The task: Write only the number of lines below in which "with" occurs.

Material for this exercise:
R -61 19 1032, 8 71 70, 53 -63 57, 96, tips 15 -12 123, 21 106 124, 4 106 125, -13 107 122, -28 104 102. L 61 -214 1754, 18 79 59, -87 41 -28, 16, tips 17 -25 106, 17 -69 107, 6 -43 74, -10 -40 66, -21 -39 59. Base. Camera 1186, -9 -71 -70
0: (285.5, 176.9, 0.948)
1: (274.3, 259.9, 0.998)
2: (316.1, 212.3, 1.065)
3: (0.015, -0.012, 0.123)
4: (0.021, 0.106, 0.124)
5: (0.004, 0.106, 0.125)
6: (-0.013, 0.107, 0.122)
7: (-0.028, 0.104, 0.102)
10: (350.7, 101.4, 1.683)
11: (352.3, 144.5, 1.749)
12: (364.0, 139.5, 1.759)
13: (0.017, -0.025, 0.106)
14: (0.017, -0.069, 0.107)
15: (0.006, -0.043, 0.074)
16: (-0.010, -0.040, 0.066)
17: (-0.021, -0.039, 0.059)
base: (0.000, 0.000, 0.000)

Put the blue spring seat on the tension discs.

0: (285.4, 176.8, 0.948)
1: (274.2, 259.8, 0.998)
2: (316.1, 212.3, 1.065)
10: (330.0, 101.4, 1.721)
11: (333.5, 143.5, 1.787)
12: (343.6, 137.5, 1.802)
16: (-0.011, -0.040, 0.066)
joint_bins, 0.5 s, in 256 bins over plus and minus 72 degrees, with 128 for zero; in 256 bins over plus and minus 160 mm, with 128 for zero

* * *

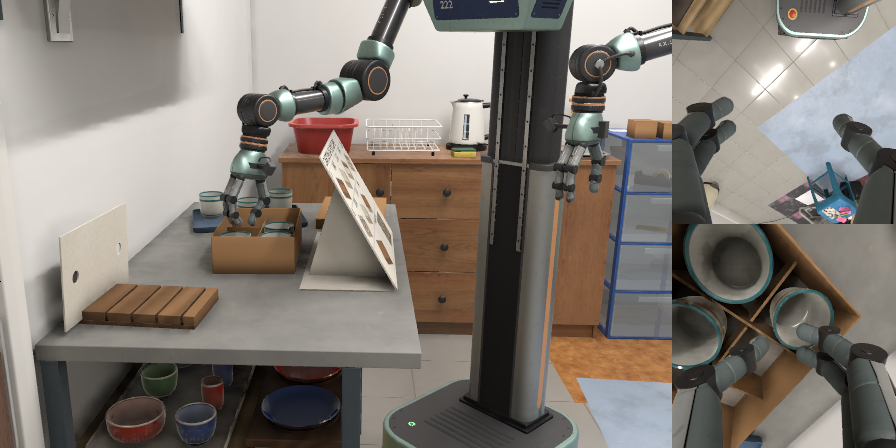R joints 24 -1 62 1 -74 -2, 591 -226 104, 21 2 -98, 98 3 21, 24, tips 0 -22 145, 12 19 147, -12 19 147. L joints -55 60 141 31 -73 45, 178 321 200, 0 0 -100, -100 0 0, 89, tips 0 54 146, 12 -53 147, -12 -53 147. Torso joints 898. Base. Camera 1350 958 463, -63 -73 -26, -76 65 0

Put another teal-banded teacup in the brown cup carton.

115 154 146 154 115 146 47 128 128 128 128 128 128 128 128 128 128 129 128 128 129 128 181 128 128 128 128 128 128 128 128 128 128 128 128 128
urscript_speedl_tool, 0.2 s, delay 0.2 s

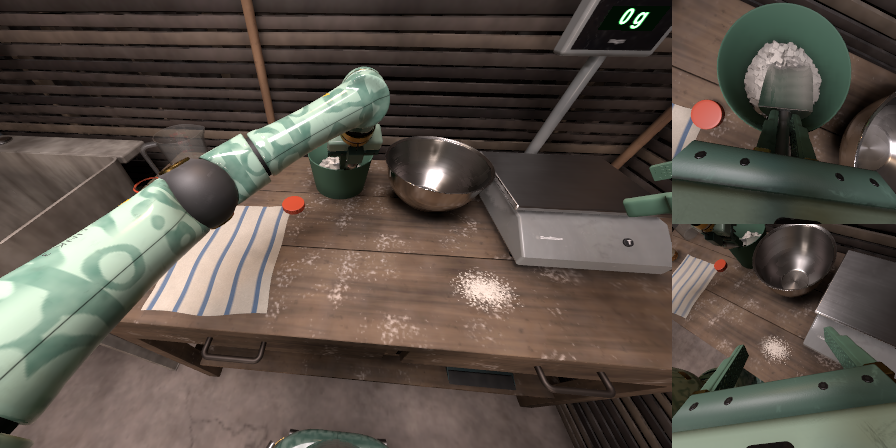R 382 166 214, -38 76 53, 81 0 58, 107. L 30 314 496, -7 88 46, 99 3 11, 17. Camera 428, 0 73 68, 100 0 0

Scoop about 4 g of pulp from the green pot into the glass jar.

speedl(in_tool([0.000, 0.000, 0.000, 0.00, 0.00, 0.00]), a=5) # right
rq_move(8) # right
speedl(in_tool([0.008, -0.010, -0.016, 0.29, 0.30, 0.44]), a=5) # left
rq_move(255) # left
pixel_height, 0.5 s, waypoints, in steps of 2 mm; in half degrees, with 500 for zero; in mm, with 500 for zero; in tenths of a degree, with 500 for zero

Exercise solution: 2